Any science policy observer could go into the merits of all of this, and discuss potential contributions to be made. Many such contributions are already easily available for review in a series of reports produced in recent years that have similarly assessed the governance and funding mechanisms supporting the academic research enterprise. There is no shortage of ideas on the issues involved in supporting international collaboration, interdisciplinary research, and emerging research problems.
Indeed, the New Frontiers in Research Fund was created in 2018, under the Canada Research Coordinating Committee (CRCC), precisely out of the recognition that interdisciplinary and international collaborations lacked a specific source of support among the federal research councils. The CRCC itself was established to “address several of the recommendations made in the Fundamental Science Review, including improving support for international, multidisciplinary, risky and rapid-response research (…) and making the research system more nimble so that researchers can seize opportunities with minimal administrative burden.”

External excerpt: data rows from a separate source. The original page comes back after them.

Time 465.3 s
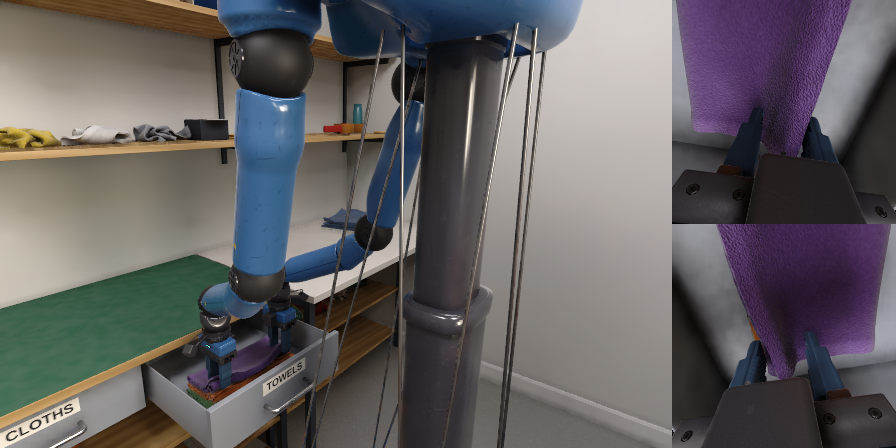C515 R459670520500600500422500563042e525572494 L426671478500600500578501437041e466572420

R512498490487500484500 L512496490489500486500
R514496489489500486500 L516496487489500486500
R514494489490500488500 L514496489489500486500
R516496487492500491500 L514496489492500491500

Read also: New advisory panel hopes to bring fresh look at research support
While not a panacea, in principle, mechanisms to ensure policy learning and expert consultation are desirable to inform government decisions. At the same time, these mechanisms can easily turn into formalistic exercises, stimulated by negative incentives for actual policy learning to occur. Satisfying political expectations for expert consultation, regardless of the actual substance of the input sought, or to justify pre-ordained outcomes, are all-too-known behaviours among government actors. The constant reiteration of these exercises is also generally tolerated in the academic community, at least until they fail to deliver positive outcomes for the science support system.
There is a lost opportunity as this ritualistic cycle of reviews and reports on Canada’s scientific support infrastructure continues. The federal government could instead take steps to make policy learning actually count, by building policy learning capacity in key institutions that support the research enterprise. This way, stakeholders would be able to actively and continuously learn from experience. A system that routinely scrutinizes itself, drawing from internal and external input as a matter of course, has the means to continue evolving to better respond to old and new needs. How could we do that? That has not been taken up yet as a question worth asking by an expert panel.